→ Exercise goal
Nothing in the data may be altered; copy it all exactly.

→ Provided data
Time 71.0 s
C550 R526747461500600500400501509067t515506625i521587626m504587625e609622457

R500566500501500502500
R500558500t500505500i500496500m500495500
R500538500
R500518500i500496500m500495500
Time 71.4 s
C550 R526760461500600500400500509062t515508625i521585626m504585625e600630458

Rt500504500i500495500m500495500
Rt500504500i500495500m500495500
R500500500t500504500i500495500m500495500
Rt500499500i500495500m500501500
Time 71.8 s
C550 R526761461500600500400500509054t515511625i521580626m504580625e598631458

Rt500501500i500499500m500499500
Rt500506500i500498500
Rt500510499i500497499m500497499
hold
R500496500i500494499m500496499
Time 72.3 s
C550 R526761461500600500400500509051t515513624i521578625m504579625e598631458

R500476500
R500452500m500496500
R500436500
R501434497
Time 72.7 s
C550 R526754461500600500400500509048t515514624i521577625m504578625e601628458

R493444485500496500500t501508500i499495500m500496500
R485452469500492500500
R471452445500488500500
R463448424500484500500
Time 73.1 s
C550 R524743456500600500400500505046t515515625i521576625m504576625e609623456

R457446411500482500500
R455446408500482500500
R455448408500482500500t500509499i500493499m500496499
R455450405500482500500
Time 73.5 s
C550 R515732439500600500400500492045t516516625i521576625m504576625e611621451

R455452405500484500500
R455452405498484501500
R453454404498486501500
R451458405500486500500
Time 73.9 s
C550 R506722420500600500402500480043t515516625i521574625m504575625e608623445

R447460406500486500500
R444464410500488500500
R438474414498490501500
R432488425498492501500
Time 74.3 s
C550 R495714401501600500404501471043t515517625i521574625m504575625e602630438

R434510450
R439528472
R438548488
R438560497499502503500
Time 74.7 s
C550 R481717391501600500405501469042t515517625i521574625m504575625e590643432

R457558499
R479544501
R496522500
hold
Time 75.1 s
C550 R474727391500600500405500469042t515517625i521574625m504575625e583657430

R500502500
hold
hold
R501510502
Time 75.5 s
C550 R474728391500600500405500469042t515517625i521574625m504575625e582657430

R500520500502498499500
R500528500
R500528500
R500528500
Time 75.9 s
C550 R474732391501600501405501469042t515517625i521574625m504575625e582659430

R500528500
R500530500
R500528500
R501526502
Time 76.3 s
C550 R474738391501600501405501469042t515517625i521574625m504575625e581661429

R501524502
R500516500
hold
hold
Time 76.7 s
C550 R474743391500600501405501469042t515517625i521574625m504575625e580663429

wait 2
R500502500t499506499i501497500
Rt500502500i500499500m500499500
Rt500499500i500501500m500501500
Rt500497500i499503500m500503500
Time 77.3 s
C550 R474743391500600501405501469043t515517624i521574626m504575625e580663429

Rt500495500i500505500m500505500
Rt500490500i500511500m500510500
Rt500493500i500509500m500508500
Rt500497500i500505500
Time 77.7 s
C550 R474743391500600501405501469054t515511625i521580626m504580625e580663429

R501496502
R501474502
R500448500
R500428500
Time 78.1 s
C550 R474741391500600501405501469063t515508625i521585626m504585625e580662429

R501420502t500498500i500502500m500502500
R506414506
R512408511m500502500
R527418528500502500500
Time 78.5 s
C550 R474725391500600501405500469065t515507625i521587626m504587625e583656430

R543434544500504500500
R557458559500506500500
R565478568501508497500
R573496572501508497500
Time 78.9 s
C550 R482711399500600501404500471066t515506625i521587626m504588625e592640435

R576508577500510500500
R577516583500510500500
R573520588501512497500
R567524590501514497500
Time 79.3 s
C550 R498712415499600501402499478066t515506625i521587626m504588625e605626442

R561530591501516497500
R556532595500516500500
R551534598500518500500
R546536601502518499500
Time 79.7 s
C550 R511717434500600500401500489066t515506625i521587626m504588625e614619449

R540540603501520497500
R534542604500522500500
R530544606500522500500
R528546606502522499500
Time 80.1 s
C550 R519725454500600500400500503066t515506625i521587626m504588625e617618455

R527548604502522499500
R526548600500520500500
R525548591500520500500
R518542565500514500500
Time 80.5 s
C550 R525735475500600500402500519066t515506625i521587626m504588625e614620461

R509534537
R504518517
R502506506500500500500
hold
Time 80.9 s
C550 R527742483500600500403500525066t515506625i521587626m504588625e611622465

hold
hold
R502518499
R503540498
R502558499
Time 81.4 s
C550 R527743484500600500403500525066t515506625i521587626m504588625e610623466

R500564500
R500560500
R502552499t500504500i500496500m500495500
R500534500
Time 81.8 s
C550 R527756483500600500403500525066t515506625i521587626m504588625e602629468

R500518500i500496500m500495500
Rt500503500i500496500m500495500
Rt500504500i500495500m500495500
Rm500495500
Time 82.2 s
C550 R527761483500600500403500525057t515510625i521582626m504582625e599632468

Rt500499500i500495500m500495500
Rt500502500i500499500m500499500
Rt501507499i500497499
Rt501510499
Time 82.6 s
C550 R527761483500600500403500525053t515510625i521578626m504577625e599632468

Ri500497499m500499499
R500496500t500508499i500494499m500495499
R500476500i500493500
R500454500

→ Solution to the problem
Time 71.0 s
C550 R526747461500600500400501509067t515506625i521587626m504587625e609622457

R500566500501500502500
R500558500t500505500i500496500m500495500
R500538500
R500518500i500496500m500495500
Time 71.4 s
C550 R526760461500600500400500509062t515508625i521585626m504585625e600630458

Rt500504500i500495500m500495500
Rt500504500i500495500m500495500
R500500500t500504500i500495500m500495500
Rt500499500i500495500m500501500
Time 71.8 s
C550 R526761461500600500400500509054t515511625i521580626m504580625e598631458

Rt500501500i500499500m500499500
Rt500506500i500498500
Rt500510499i500497499m500497499
hold
R500496500i500494499m500496499
Time 72.3 s
C550 R526761461500600500400500509051t515513624i521578625m504579625e598631458

R500476500
R500452500m500496500
R500436500
R501434497
Time 72.7 s
C550 R526754461500600500400500509048t515514624i521577625m504578625e601628458

R493444485500496500500t501508500i499495500m500496500
R485452469500492500500
R471452445500488500500
R463448424500484500500
Time 73.1 s
C550 R524743456500600500400500505046t515515625i521576625m504576625e609623456

R457446411500482500500
R455446408500482500500
R455448408500482500500t500509499i500493499m500496499
R455450405500482500500
Time 73.5 s
C550 R515732439500600500400500492045t516516625i521576625m504576625e611621451

R455452405500484500500
R455452405498484501500
R453454404498486501500
R451458405500486500500
Time 73.9 s
C550 R506722420500600500402500480043t515516625i521574625m504575625e608623445

R447460406500486500500
R444464410500488500500
R438474414498490501500
R432488425498492501500
Time 74.3 s
C550 R495714401501600500404501471043t515517625i521574625m504575625e602630438

R434510450
R439528472
R438548488
R438560497499502503500
Time 74.7 s
C550 R481717391501600500405501469042t515517625i521574625m504575625e590643432

R457558499
R479544501
R496522500
hold
Time 75.1 s
C550 R474727391500600500405500469042t515517625i521574625m504575625e583657430

R500502500
hold
hold
R501510502
Time 75.5 s
C550 R474728391500600500405500469042t515517625i521574625m504575625e582657430

R500520500502498499500
R500528500
R500528500
R500528500
Time 75.9 s
C550 R474732391501600501405501469042t515517625i521574625m504575625e582659430

R500528500
R500530500
R500528500
R501526502
Time 76.3 s
C550 R474738391501600501405501469042t515517625i521574625m504575625e581661429

R501524502
R500516500
hold
hold
Time 76.7 s
C550 R474743391500600501405501469042t515517625i521574625m504575625e580663429

wait 2
R500502500t499506499i501497500
Rt500502500i500499500m500499500
Rt500499500i500501500m500501500
Rt500497500i499503500m500503500
Time 77.3 s
C550 R474743391500600501405501469043t515517624i521574626m504575625e580663429

Rt500495500i500505500m500505500
Rt500490500i500511500m500510500
Rt500493500i500509500m500508500
Rt500497500i500505500
Time 77.7 s
C550 R474743391500600501405501469054t515511625i521580626m504580625e580663429

R501496502
R501474502
R500448500
R500428500
Time 78.1 s
C550 R474741391500600501405501469063t515508625i521585626m504585625e580662429

R501420502t500498500i500502500m500502500
R506414506
R512408511m500502500
R527418528500502500500
Time 78.5 s
C550 R474725391500600501405500469065t515507625i521587626m504587625e583656430

R543434544500504500500
R557458559500506500500
R565478568501508497500
R573496572501508497500
Time 78.9 s
C550 R482711399500600501404500471066t515506625i521587626m504588625e592640435

R576508577500510500500
R577516583500510500500
R573520588501512497500
R567524590501514497500
Time 79.3 s
C550 R498712415499600501402499478066t515506625i521587626m504588625e605626442

R561530591501516497500
R556532595500516500500
R551534598500518500500
R546536601502518499500
Time 79.7 s
C550 R511717434500600500401500489066t515506625i521587626m504588625e614619449

R540540603501520497500
R534542604500522500500
R530544606500522500500
R528546606502522499500
Time 80.1 s
C550 R519725454500600500400500503066t515506625i521587626m504588625e617618455

R527548604502522499500
R526548600500520500500
R525548591500520500500
R518542565500514500500
Time 80.5 s
C550 R525735475500600500402500519066t515506625i521587626m504588625e614620461

R509534537
R504518517
R502506506500500500500
hold
Time 80.9 s
C550 R527742483500600500403500525066t515506625i521587626m504588625e611622465

hold
hold
R502518499
R503540498
R502558499
Time 81.4 s
C550 R527743484500600500403500525066t515506625i521587626m504588625e610623466

R500564500
R500560500
R502552499t500504500i500496500m500495500
R500534500
Time 81.8 s
C550 R527756483500600500403500525066t515506625i521587626m504588625e602629468

R500518500i500496500m500495500
Rt500503500i500496500m500495500
Rt500504500i500495500m500495500
Rm500495500
Time 82.2 s
C550 R527761483500600500403500525057t515510625i521582626m504582625e599632468

Rt500499500i500495500m500495500
Rt500502500i500499500m500499500
Rt501507499i500497499
Rt501510499
Time 82.6 s
C550 R527761483500600500403500525053t515510625i521578626m504577625e599632468

Ri500497499m500499499
R500496500t500508499i500494499m500495499
R500476500i500493500
R500454500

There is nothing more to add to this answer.